During my youth I learnt from Lenin that linguistical games, such as theatrical promises (the German word to name this fact is “Spiel”), which are grounded on the idea of possibility, are one of the favourite mental weapons used by the bourgeoisie to deceive its social contrary, the proletarian. I can say the state is a free political existence, and my hearers will believe I am speaking of the “profanum vulgus”, when actually I am doing that in reference to the dominant social class. Precise questions requiring precise answers are considered as the traits of arrogance and insolency in front of the eyes of a burgher. Each corrupt member of our society knows this psychological infirmity and makes use of it to manipulate the interpretation of laws, codes, contracts, etc. Rogues, as Gadamer has shown (5), are friends of literal interpretations in order to fool their contemporaries.

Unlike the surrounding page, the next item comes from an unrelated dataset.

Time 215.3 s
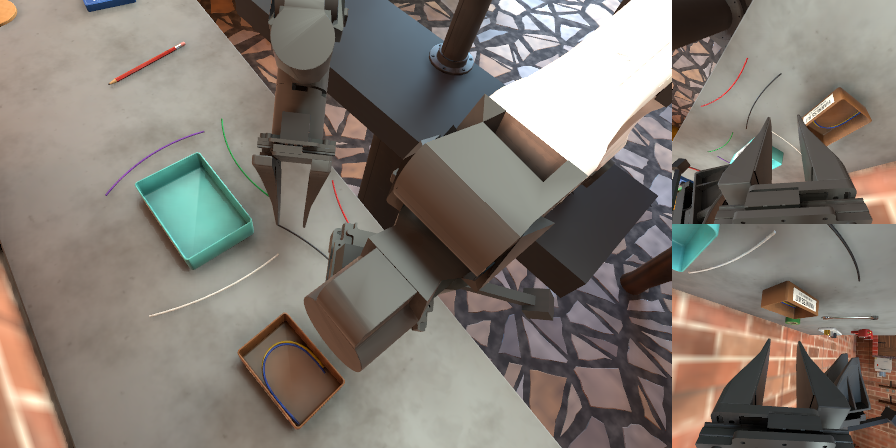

And as there is no set of laws perfectly established to face every social problem, corrupt men transform the sphere of justice into “a Babylon of roguery”, to use the language of a beloved Hispanist of mine (Walter Starkie). This leads us, as I have said, to the concept of “Spiel”, or “game” in plain English. Rogues turn each political aspect into a drama where the picaresque use of words is a medium to impose the thuds of our perspectives. It is easy to take the form of a character of note because the sophist is a personage extant in all ages and admired by the modern industrial and proletarian masses (from Gorgias to our YouTubers, for instance). It is necessary to remember that these masses have a primitive mind, and that such a kind of mind tends to admit words as deeds. The corrupt man, therefore, is like a magician, and corruption is like a darker process by which ruffians can obtain riches from nothing, “ex nihilo”.

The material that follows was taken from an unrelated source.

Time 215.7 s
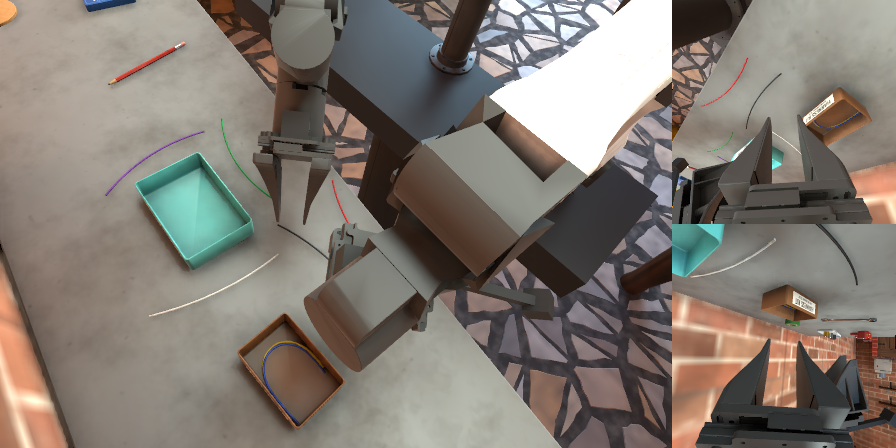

Finally, the last chief cause of moral corruption is the dire spatial relativism, whose principle is to believe there are places where we can be honest citizens, and others in which we can be clodhoppers. The torpid tautology, for instance, “businesses are businesses”, is an enchantment for cads, who in hearing it think they have the right to affront every statement of ethics. The catalog of similar slogans, or rather moral abracadabras, is copious, and its most conspicuous linguistic feature is to emphasize a sentence by saying two times the same word. “Money is money”, “family is family”, “the first is the first”, etc., are good examples (6). By reason of these sayings, space is put into the walls of the illusion of atomism. Searle would name them “declarations”, I suppose.

Notes:

(1) Between the literary appurtenances written by Machiavelli, we can find this poem, in which the concept of “occasione” is depicted as an anthropomorphized being with his foot on a wheel (Capitolo dell’Occasione):

-Chi se’ tu che non par donna mortale

di tanta grazia el Ciel t’adorna e dota?

Perché non posi? E perché a’ piedi hai l’ale?

-Io son l’Occasione, a pochi nota,

e la cagion che sempre mi travagli

è perch’io tengo un pie’ sopra una rota.

(2) See Βίοι Παράλληλοι, worded by Plutarch.

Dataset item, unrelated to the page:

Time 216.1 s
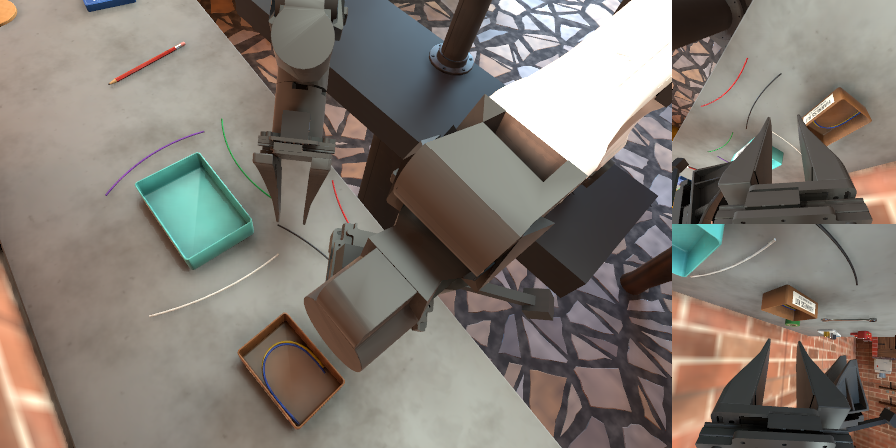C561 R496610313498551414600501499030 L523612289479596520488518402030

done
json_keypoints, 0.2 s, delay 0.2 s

(3) The eminent American historian Samuel Eliot Morison says: “Each tribe called itself something like ‘We, the People’, and referred to its neighbors by a word that meant ‘the Barbarians’, ‘Sons of Dog’, or something equally insulting” (The Oxford History of the American People, chapter I, “America Under Her Native Sons”).

(4) Eric J. Hobsbawm offers us an interesting study on this issue in his formidable book Primitive Rebels. Studies in Archaic Forms of Social Movement in the 19th and 20th Centuries.

(5) See the Volume I of Gadamer’s Wahrheit und Methode.

(6) See Roland Barthes’ Mythologies.